A
A lady in the crowd
Memory Box.
Most people see time slipping away as something positive but not in my book. I try my best to make each moment last but the flow of time is twisted and awfully distorted. It makes yesterday a mirage and the only way for me to keep vivid memories alive is to keep a memory box. Usually each box has a time lapse of about two years- except 2015 was an exception. Anyone who looks into Pandora's box would be puzzled. Confused about why random objects, letters, and photos could hold sentimental value for anyone to begin with. Each one holds an inside joke only I understand. 2015 held many life-changing experiences, some good meanwhile others are better left unsaid. I threw away the rotten and kept the good ones around.

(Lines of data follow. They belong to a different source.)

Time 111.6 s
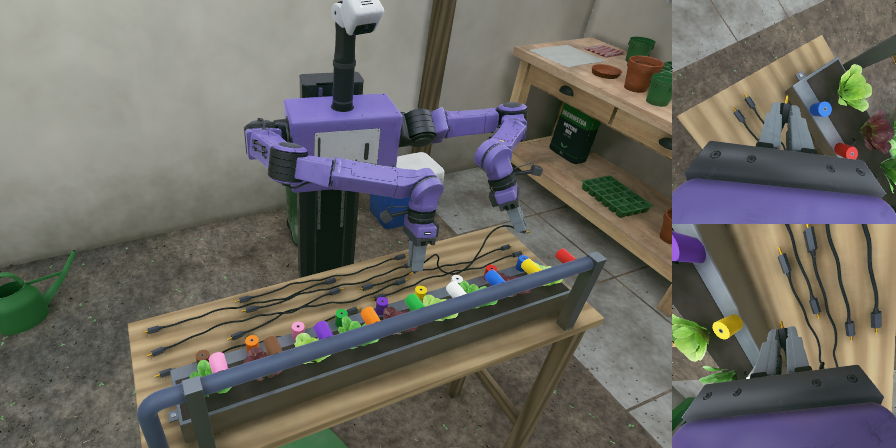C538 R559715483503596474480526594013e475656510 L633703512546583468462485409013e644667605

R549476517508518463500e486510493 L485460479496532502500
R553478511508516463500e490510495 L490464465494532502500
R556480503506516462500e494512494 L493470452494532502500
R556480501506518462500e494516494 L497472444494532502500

For the longest time the memory box carried haunting memories. Ghostly reminders of my mistakes and darker times. So why didn't I just throw them away? There's really no clear answer to it. Maybe the things stuck around because something held me back from letting the past go. It was worst when overthinking happened... Late nights where I drank my sorrows away by chugging down shots of scotch whiskey. "Cheers to each time I screwed up. Drink up fuck up," I slurred. Every night ended the same- vomiting and passing out on the floor. The forsaken memory box was unforgiving of yesterdays mistakes.
A few days ago, on New Years Eve, the memory box made me lose it. We all have our moments where we unleash our inner Charlie Sheen. The New Years party was over and once again I found myself drinking alone. The memory box looked up at me with mockery and something in me snapped. I threw the box at the wall. Great. Now there was a messy pile of junk that I had to clean up. For the last time I cried while looking at reminders of my sins and tainted love. I begged the box to let go of the past but I knew this grudge would last my entire life. If it can't forgive maybe I can help myself by forgetting. With these thoughts in mind, I destroyed all of my tormenting memories with my bare hands. Just to be sure they were gone for good, I placed them in the shredder. Gone. Now they're finally out of my sight!